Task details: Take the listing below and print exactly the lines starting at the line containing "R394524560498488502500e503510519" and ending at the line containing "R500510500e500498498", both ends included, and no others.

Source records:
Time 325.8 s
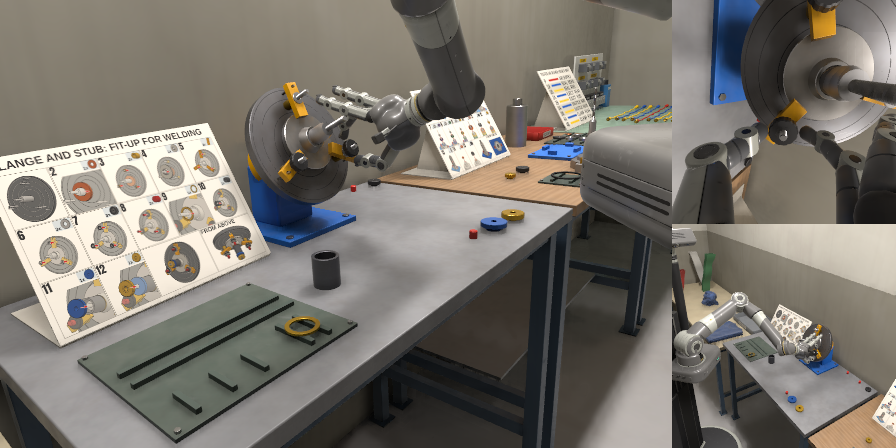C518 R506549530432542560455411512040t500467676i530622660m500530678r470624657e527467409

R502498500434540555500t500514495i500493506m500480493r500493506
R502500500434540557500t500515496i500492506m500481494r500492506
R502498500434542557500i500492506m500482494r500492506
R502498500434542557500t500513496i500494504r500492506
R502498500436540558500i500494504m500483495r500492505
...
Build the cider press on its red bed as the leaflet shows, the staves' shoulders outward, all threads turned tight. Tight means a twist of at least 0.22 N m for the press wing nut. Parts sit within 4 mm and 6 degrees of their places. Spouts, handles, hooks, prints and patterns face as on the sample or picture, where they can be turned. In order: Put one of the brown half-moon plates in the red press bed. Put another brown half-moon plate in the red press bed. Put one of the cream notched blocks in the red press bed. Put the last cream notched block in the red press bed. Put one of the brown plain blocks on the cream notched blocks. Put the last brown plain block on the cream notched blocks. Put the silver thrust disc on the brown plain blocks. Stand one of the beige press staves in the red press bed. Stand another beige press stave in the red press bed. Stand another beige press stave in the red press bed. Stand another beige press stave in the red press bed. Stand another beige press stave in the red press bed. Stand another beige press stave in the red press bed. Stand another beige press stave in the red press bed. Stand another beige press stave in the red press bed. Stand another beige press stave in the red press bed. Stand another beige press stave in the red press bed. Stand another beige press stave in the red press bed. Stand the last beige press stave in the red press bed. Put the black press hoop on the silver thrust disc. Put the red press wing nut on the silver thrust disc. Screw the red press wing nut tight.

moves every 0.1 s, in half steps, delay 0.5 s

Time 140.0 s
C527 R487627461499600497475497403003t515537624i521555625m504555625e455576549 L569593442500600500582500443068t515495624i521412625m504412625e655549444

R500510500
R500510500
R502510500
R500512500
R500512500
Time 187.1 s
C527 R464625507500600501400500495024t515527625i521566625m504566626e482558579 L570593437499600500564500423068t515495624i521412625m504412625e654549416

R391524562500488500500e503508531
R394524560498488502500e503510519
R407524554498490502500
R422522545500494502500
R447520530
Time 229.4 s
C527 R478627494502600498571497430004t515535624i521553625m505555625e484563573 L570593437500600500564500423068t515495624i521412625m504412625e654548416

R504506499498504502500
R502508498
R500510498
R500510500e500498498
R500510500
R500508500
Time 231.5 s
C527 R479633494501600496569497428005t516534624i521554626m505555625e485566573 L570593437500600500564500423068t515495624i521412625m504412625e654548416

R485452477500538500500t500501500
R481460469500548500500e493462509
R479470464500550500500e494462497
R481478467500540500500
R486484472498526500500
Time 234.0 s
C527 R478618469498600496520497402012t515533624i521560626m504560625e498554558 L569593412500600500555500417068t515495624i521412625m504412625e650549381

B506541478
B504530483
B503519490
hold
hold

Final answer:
R394524560498488502500e503510519
R407524554498490502500
R422522545500494502500
R447520530
Time 229.4 s
C527 R478627494502600498571497430004t515535624i521553625m505555625e484563573 L570593437500600500564500423068t515495624i521412625m504412625e654548416

R504506499498504502500
R502508498
R500510498
R500510500e500498498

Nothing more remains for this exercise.